Business

HK tycoon warns of Asian
credit crunch

One of Hong Kong's wealthiest businessmen has warned that Europe's push to recapitalize its banks to contain further shocks to the system could lead to a funding crunch in Asia.

Billionaire entrepreneur William Fung said few in Asia are paying attention to this danger.

European banks need more than US$100 billion of fresh capital to meet tougher regulatory capital rules laid down by the European Union. They could raise funds through share sales but the weak market is a deterrent, which means it is more likely that they will pull back loans.

"As a lot of these banks are government-controlled, the natural tendency would be to cut back on lending in Asia rather than domestic lending. If that happens, a lot of businesses are going to be scrambling for funds," Fung said.

The executive deputy chairman of Hong Kong-listed Li & Fung - the world's biggest supplier of clothes and toys to retailers - was speaking at a talk held by the National University of Singapore (NUS) Business School on 'the future of Asia amid a crisis-laden and flattened world' two days ago.

European banks, more than American banks, are heavily involved in financing businesses in Asia. If they pull back loans, Asia would face a credit crunch.

"Not many are focusing on this. In terms of credit availability in Asia, businesses could potentially face a real problem," Fung said.

He and his elder brother Victor control Li & Fung, which raked in sales of US$16 billion in 2010. Singapore's investment firm, Temasek Holdings, had a 3 per cent stake in the global trading giant as of March last year, according to Bloomberg data.

Fung is a member of the NUS Business School's management advisory board and sits on the board of Singapore Airlines.
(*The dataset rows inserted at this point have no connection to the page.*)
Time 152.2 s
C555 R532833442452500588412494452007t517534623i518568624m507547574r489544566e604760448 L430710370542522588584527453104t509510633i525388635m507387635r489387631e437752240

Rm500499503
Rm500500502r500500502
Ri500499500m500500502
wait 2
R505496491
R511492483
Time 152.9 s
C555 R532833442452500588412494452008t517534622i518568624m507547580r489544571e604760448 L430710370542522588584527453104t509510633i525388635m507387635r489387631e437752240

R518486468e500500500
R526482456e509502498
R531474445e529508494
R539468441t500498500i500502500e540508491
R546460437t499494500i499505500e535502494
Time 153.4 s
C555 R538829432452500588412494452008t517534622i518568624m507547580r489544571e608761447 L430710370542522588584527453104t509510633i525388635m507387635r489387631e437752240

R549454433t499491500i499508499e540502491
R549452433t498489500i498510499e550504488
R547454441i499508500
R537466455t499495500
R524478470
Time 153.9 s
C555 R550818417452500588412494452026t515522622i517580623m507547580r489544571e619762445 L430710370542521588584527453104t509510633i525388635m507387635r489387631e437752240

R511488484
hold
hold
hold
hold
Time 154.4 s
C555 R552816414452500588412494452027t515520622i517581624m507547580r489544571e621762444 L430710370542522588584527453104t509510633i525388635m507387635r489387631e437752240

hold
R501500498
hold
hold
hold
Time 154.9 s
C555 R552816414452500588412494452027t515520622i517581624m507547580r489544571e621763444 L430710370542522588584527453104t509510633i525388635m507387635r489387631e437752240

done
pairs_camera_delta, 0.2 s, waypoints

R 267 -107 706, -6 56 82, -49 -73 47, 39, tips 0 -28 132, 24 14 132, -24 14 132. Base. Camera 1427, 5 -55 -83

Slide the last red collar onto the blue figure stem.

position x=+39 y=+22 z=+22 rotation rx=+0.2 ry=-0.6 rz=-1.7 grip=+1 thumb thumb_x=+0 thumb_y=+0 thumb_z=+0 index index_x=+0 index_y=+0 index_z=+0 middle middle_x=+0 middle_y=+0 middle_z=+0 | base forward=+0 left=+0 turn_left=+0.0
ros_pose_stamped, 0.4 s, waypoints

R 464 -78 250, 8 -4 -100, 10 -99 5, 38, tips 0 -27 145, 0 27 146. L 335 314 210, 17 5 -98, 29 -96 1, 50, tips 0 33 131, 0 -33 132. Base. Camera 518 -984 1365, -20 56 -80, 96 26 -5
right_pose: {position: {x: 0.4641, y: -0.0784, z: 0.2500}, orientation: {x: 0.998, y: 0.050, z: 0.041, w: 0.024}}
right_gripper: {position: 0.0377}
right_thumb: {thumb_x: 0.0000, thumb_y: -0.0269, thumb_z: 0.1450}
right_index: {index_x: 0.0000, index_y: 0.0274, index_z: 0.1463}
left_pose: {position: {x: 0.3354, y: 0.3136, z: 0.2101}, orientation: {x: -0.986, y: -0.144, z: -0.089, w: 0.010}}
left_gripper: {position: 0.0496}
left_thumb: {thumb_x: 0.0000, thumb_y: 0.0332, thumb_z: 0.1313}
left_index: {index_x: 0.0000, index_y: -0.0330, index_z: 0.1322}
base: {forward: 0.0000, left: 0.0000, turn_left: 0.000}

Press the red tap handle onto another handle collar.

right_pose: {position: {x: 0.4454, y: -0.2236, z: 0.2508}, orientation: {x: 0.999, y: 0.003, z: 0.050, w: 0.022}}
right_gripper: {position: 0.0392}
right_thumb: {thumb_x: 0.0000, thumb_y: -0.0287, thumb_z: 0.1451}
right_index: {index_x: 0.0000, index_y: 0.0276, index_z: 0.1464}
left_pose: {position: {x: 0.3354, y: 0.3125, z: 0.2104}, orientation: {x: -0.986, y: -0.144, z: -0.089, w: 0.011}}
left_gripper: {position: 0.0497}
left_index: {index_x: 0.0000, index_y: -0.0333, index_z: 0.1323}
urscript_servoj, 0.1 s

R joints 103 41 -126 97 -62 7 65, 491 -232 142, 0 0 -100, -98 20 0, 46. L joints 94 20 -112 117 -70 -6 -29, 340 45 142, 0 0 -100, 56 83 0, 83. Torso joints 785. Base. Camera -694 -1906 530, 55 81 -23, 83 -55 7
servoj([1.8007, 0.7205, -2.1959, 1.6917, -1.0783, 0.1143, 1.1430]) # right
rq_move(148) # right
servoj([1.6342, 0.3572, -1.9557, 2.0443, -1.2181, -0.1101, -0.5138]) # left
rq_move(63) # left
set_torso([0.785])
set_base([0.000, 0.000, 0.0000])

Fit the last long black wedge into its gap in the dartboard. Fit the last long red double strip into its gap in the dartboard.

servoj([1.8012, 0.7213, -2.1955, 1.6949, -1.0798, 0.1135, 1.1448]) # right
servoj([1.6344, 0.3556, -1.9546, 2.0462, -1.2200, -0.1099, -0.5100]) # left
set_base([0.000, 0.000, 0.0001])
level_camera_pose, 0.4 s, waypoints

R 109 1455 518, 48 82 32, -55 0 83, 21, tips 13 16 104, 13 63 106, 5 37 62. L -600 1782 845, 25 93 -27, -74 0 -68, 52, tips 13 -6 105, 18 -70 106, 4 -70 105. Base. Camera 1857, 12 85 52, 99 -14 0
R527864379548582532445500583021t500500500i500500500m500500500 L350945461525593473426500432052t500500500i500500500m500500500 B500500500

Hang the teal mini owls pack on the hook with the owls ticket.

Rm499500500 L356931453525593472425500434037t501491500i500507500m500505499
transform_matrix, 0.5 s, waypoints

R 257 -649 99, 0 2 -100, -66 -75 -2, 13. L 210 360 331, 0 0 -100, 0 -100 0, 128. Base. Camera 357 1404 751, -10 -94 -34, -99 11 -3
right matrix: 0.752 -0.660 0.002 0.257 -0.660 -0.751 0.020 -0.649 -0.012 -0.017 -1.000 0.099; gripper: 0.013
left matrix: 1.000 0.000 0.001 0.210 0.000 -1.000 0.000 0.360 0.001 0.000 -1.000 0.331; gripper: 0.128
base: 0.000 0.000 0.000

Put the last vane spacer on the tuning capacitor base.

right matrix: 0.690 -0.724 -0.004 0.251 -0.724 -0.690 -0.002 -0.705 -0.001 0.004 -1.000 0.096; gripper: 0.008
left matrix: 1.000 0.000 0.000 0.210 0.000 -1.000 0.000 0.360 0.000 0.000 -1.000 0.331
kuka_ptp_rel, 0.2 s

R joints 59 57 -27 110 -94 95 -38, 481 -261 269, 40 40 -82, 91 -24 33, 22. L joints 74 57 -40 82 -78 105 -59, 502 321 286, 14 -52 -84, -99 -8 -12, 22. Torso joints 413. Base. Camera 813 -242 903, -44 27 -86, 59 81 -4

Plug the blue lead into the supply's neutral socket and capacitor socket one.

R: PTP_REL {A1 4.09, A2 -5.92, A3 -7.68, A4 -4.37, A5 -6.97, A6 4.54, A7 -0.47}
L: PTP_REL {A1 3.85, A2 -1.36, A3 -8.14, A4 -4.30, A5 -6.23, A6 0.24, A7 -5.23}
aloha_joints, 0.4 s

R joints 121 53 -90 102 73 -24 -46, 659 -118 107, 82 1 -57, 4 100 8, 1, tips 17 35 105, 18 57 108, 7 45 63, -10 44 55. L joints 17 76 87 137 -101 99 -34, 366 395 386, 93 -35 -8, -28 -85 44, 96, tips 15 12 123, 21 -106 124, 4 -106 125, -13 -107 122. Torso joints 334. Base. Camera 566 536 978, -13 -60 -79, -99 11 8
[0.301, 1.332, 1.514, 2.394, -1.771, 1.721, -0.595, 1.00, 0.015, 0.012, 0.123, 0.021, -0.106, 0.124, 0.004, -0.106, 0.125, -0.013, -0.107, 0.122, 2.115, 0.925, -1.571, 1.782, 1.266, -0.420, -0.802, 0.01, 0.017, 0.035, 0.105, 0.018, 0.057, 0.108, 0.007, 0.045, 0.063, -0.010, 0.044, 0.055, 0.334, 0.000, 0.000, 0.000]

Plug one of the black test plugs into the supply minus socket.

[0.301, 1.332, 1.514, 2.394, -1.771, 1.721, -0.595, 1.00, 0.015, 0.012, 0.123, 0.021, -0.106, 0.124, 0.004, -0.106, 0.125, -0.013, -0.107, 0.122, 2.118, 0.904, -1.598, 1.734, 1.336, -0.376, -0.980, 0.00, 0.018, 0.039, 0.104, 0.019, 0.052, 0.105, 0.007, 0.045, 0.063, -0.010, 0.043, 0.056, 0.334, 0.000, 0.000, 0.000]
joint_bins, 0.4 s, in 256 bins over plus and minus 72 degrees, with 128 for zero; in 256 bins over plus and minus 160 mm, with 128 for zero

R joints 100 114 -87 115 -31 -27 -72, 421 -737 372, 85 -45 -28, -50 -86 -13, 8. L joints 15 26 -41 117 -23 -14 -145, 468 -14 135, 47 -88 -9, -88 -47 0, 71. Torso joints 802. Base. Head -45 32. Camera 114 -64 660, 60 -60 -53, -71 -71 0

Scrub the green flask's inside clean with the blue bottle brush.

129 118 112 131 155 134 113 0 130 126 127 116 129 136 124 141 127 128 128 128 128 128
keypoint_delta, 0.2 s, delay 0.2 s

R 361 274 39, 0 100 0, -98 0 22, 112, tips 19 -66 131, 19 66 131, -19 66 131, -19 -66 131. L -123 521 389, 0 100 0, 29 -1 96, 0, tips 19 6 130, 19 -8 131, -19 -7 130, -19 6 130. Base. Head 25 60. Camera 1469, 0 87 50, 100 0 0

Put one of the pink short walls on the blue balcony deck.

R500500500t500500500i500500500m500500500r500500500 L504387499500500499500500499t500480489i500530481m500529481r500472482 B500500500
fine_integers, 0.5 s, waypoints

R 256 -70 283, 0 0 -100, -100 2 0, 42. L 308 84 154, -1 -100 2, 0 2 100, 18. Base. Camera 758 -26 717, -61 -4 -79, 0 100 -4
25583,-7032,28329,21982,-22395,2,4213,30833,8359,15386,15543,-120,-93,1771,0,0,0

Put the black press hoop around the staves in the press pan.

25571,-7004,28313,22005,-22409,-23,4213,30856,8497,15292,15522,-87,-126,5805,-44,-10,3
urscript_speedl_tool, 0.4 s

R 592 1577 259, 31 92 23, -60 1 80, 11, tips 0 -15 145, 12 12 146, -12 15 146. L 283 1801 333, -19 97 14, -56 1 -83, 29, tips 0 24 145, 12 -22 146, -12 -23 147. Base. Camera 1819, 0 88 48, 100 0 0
As for the world's largest economy, the United States, from which Li & Fung derives 60 per cent of its sales, he said growth would likely be anemic.

Against that backdrop, the firm, which supplies goods to giant retailers like Walmart and Toys 'R' Us, has shifted its focus to grab market share from rivals.

"The pie is not getting bigger, so if you want to grow, you need to take a bigger slice. So instead of focusing on consumers and their needs, we are focusing on what our competitors are doing that we ought to," Fung said.

Turning his attention closer to home, he is confident that China's economy will not face a hard landing. The country's economic growth slowed last year to 9.2 per cent from 10.4 per cent in 2010.

"The Western press says China is facing a hard landing as growth this year is going to be 8 per cent," Fung said.

But he pointed out that the country's five-year plan, which runs until 2015, targets an annual growth of 7 per cent.

"As far as I'm concerned, China is a bright spot for us. It can manage itself out of a hard landing," he said.

The group has big plans to tap China's booming consumer market, which he said would overtake the US to become the world's largest consumer economy by 2039.

A few days ago, privately held Fung Brands said it was in talks with the Rykiel family to acquire one of the last family-controlled French fashion houses, Sonia Rykiel.

Fung Brands is a unit of Fung Capital, the investment arm of the Fung family.

"This is part of the whole idea of the future being about the consumer market in China. The market for luxury products in China has doubled in size over the short term," Fung told The Straits Times. He added that the group is looking at some other luxury fashion brands too.